Мулей (Лу) - страница 15


За окном роскошная зима. Горы снега. Я просидела несколько часов, глядя на нее. И на Кшиштофа, который сгребает снег. По собственной инициативе. Все же он очень милый. Придется бедняге наверно возвращаться в Польшу. Но зато вернется с автомобилем. Семью, жену и детей пусть сам себе добывает. Я оставила конверт с письмом типа рекомендации, где я пишу, что он отличный работник, ответственный, исполнительный и вообще надежный человек. Я написала точно так, как написал бы папа. Один в один. А теперь я сяду в метро, доеду до Национального театра, пройду через Дворцовый парк, съем в «Маме Индии» курицу «тика масала виндалу» и умру.

Мама, папа и Том, я иду к вам.

Остальные, спасибо и прощайте.


3 февраля

Тут такие дела…

Даже не знаю, с чего начать.

Я жива. И это факт, зафиксированный медиками. Говорят, я была в отключке десять дней. Я живу. Ну, в общем, я не умерла под занавес спектакля. Мне хочется еще много чего написать, но, говорят, у меня голова не в порядке, теперь мне надо идти сканировать ее, а писать мне не разрешают. Чтобы не напрягаться, говорят они.

А еще мне предложили работу.


4 февраля

В следующий раз я куплю старорежимную простую веревку, без эластана, а не новомодное альпинистское снаряжение из специализированного магазина. По словам Констанции, случилось вот что: спрыгнув с книжного шкафа, я грохнулась об пол, опрокинулась на спину и стукнулась затылком об идиотскую наковальню, которую режиссер приволок на сцену в последний момент, потому что понял, что там не хватает именно наковальни. От удара я качнулась в другую сторону, ударилась о наковальню теперь уже левым виском, потеряла сознание и некоторое время так болталась, наискось вздернутая за шею, в полуметре от сцены, время от времени загребая по ней ногами. Сначала никто не среагировал даже. Зрители были шокированы, хотя многие решили, что так положено по сценарию, в общем, пока режиссер добежал до сцены, я была уже почти синяя и к тому же в коме из-за этих двух ударов головой.

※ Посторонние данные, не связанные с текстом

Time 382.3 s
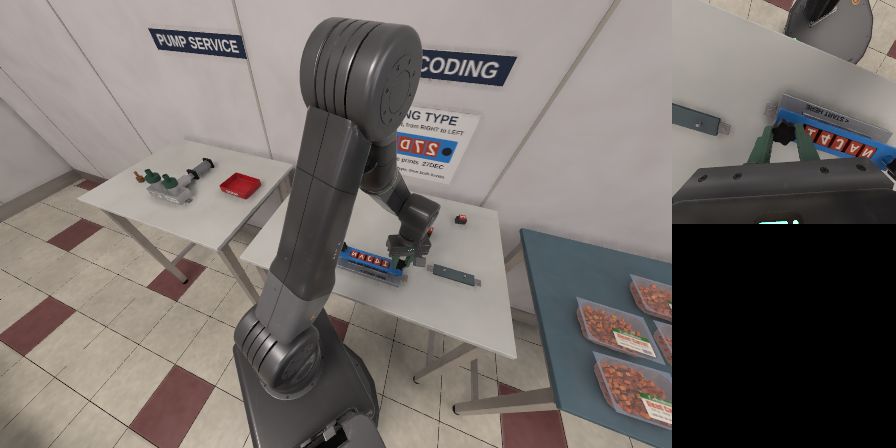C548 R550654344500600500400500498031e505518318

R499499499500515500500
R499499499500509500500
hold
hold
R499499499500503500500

Пока я была в отключке, журналисты оттянулись всласть. Это была первополосная новость во многих норвежских газетах, и за границей тоже откликнулись, насколько я понимаю. Я думала, что они деликатничают в случаях самоубийства, но оказалось, что попытка покончить с собой — это совсем другое дело, тем более такая до смешного пафосная. Если бы мой план удался, его бы годами обсуждали и мне бы, наверно, подражали, но раз моя затея провалилась, то теперь и сама попытка выглядит досадной оплошностью, чем-то неопасным и отчасти постыдным. В ней можно углядеть отчаянный крик о помощи, словно бы я искала, с кем поговорить, хотя в том-то и соль, что у меня вообще пропало желание разговаривать. Я уже наговорилась, и не надо мне ничьей помощи, я хотела исчезнуть — и все, но я не исчезла, а живу дальше и чувствую себя еще более озлобленной, черт бы подрал этих кретинов из альпинистского магазина, которые продали мне эту дурацкую эластичную веревку.